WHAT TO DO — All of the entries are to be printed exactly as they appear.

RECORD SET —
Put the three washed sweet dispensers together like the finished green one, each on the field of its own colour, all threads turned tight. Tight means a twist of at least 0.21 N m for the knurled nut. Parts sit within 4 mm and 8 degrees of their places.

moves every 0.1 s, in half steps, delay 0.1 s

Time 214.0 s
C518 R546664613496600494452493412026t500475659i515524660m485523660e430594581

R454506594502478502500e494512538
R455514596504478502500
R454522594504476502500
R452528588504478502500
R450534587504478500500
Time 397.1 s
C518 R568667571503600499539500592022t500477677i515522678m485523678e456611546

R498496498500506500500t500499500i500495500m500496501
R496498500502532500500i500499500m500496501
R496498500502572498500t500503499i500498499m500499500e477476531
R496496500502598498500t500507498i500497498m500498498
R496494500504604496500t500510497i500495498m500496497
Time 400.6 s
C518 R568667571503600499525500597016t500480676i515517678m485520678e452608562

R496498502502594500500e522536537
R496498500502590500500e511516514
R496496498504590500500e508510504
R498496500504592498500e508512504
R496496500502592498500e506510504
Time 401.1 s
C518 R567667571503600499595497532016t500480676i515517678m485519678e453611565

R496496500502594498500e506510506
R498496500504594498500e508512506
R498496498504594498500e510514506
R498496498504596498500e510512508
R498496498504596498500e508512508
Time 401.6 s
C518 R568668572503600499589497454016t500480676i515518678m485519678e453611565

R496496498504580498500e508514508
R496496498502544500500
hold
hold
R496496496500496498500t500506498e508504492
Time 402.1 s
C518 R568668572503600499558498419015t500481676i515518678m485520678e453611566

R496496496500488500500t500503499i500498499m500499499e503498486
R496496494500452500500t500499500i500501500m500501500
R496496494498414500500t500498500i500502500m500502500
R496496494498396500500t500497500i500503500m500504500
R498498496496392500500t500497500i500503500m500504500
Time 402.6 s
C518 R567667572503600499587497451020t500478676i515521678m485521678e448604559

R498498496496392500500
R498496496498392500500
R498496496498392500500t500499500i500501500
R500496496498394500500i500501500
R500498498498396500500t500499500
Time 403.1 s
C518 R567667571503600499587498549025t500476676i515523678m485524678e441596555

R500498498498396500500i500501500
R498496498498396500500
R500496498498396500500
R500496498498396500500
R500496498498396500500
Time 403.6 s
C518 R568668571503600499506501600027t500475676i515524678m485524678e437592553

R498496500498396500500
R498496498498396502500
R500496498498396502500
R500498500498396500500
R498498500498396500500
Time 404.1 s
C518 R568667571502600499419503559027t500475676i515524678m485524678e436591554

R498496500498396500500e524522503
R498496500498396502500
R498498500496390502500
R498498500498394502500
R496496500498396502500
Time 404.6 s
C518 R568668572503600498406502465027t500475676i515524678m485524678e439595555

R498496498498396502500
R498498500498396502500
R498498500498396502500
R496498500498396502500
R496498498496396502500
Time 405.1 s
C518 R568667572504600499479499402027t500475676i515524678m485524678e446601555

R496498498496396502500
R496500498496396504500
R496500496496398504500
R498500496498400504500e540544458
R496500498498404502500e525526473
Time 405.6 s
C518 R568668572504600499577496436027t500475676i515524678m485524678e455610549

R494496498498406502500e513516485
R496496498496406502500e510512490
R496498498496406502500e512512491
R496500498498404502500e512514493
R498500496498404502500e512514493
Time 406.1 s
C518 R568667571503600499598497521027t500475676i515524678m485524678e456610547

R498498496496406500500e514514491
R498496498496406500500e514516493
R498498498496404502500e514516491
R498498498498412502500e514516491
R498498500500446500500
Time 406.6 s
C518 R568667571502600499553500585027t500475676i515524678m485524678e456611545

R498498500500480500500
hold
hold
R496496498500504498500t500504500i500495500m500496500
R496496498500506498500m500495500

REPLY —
Put the three washed sweet dispensers together like the finished green one, each on the field of its own colour, all threads turned tight. Tight means a twist of at least 0.21 N m for the knurled nut. Parts sit within 4 mm and 8 degrees of their places.

moves every 0.1 s, in half steps, delay 0.1 s

Time 214.0 s
C518 R546664613496600494452493412026t500475659i515524660m485523660e430594581

R454506594502478502500e494512538
R455514596504478502500
R454522594504476502500
R452528588504478502500
R450534587504478500500
Time 397.1 s
C518 R568667571503600499539500592022t500477677i515522678m485523678e456611546

R498496498500506500500t500499500i500495500m500496501
R496498500502532500500i500499500m500496501
R496498500502572498500t500503499i500498499m500499500e477476531
R496496500502598498500t500507498i500497498m500498498
R496494500504604496500t500510497i500495498m500496497
Time 400.6 s
C518 R568667571503600499525500597016t500480676i515517678m485520678e452608562

R496498502502594500500e522536537
R496498500502590500500e511516514
R496496498504590500500e508510504
R498496500504592498500e508512504
R496496500502592498500e506510504
Time 401.1 s
C518 R567667571503600499595497532016t500480676i515517678m485519678e453611565

R496496500502594498500e506510506
R498496500504594498500e508512506
R498496498504594498500e510514506
R498496498504596498500e510512508
R498496498504596498500e508512508
Time 401.6 s
C518 R568668572503600499589497454016t500480676i515518678m485519678e453611565

R496496498504580498500e508514508
R496496498502544500500
hold
hold
R496496496500496498500t500506498e508504492
Time 402.1 s
C518 R568668572503600499558498419015t500481676i515518678m485520678e453611566

R496496496500488500500t500503499i500498499m500499499e503498486
R496496494500452500500t500499500i500501500m500501500
R496496494498414500500t500498500i500502500m500502500
R496496494498396500500t500497500i500503500m500504500
R498498496496392500500t500497500i500503500m500504500
Time 402.6 s
C518 R567667572503600499587497451020t500478676i515521678m485521678e448604559

R498498496496392500500
R498496496498392500500
R498496496498392500500t500499500i500501500
R500496496498394500500i500501500
R500498498498396500500t500499500
Time 403.1 s
C518 R567667571503600499587498549025t500476676i515523678m485524678e441596555

R500498498498396500500i500501500
R498496498498396500500
R500496498498396500500
R500496498498396500500
R500496498498396500500
Time 403.6 s
C518 R568668571503600499506501600027t500475676i515524678m485524678e437592553

R498496500498396500500
R498496498498396502500
R500496498498396502500
R500498500498396500500
R498498500498396500500
Time 404.1 s
C518 R568667571502600499419503559027t500475676i515524678m485524678e436591554

R498496500498396500500e524522503
R498496500498396502500
R498498500496390502500
R498498500498394502500
R496496500498396502500
Time 404.6 s
C518 R568668572503600498406502465027t500475676i515524678m485524678e439595555

R498496498498396502500
R498498500498396502500
R498498500498396502500
R496498500498396502500
R496498498496396502500
Time 405.1 s
C518 R568667572504600499479499402027t500475676i515524678m485524678e446601555

R496498498496396502500
R496500498496396504500
R496500496496398504500
R498500496498400504500e540544458
R496500498498404502500e525526473
Time 405.6 s
C518 R568668572504600499577496436027t500475676i515524678m485524678e455610549

R494496498498406502500e513516485
R496496498496406502500e510512490
R496498498496406502500e512512491
R496500498498404502500e512514493
R498500496498404502500e512514493
Time 406.1 s
C518 R568667571503600499598497521027t500475676i515524678m485524678e456610547

R498498496496406500500e514514491
R498496498496406500500e514516493
R498498498496404502500e514516491
R498498498498412502500e514516491
R498498500500446500500
Time 406.6 s
C518 R568667571502600499553500585027t500475676i515524678m485524678e456611545

R498498500500480500500
hold
hold
R496496498500504498500t500504500i500495500m500496500
R496496498500506498500m500495500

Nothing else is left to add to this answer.